ALE-Based Finite Element Simulation of Large Deformation in Bending and Flattening Tests

Steel plates and pipes, widely used in industries, are generally required to examine their plasticity according to bending and flattening tests. To clearly understand large deformation behaviors in bending and flattening tests, finite element models were created to simulate the evolution of bending and flattening by using Abaqus software, and experiments were carried out to verify the simulated results. It was found that classical Lagrangian method tracking material particles was difficult to cope with large deformation due to severe distortion of elements, while the arbitrary Lagrangian-Eulerian (ALE) method combining the advantages of Lagrangian and Eulerian methods was very attractive for solving such issues.

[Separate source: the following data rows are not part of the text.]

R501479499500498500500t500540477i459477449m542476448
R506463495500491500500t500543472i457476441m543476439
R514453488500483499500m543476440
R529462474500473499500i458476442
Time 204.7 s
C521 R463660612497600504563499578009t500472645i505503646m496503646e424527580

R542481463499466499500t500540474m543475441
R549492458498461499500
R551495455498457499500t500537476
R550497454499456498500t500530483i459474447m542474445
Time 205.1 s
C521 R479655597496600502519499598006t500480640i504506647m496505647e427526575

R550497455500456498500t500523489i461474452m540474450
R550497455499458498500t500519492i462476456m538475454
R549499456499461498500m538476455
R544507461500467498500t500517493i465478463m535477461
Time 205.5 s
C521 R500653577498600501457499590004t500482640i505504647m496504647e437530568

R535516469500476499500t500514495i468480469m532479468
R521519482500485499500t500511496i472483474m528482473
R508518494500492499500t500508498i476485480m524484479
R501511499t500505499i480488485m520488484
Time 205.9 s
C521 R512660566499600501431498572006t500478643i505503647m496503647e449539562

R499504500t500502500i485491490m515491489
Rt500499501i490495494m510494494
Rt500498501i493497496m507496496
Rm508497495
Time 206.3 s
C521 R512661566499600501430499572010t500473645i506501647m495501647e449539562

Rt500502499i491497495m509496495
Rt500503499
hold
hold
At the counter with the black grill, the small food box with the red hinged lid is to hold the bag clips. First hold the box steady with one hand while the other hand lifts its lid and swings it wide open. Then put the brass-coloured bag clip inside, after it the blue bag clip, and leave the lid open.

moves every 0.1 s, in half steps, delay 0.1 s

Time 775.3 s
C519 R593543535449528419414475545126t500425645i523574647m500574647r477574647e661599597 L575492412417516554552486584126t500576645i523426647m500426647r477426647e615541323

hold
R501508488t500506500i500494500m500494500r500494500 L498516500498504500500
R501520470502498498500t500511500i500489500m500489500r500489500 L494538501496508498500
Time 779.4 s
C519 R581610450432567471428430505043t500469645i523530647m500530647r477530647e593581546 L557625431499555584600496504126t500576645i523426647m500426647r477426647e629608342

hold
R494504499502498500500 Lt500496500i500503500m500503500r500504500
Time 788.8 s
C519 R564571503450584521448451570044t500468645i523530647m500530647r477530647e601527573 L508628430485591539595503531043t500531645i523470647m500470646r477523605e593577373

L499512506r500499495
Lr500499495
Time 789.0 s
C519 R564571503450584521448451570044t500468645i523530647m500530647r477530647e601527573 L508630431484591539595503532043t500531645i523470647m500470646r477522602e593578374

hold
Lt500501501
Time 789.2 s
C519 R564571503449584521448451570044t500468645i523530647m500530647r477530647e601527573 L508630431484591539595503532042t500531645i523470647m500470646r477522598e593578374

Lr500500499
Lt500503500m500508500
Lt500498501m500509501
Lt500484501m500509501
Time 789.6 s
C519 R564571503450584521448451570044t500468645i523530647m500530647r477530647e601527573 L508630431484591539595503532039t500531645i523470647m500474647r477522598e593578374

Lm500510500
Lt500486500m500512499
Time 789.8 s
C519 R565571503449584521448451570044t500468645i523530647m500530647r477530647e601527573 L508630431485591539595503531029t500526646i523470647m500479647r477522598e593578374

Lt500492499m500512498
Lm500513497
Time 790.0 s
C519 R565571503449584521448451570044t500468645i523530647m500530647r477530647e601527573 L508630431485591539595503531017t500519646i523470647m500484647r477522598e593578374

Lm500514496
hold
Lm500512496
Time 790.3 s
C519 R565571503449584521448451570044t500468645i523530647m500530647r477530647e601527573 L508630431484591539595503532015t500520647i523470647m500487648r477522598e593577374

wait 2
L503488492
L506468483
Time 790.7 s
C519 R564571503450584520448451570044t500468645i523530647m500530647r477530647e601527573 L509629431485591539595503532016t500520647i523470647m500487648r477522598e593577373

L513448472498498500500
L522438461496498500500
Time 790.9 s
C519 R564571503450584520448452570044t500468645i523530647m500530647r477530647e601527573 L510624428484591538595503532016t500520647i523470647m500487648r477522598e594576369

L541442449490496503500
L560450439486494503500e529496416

The simulated results based on ALE method were dependent on mesh size and contact parameters to some extent, with decreasing the mesh size the portion of yielded elements increased and the spring-back decreased, and the friction could effectively constrain the relative slide of contact pairs and reduce the separation of former from plates. The simulations showed acceptable agreement with the bending and flattening test results. However, some available criteria in current standards, without concern for neutral plane shifting, ignored the separation of former from plates and hence gave values lower than the actual strain, which might lead to incorrect assessment. This study is helpful to modify some improper criteria in standards for bending and flattening tests.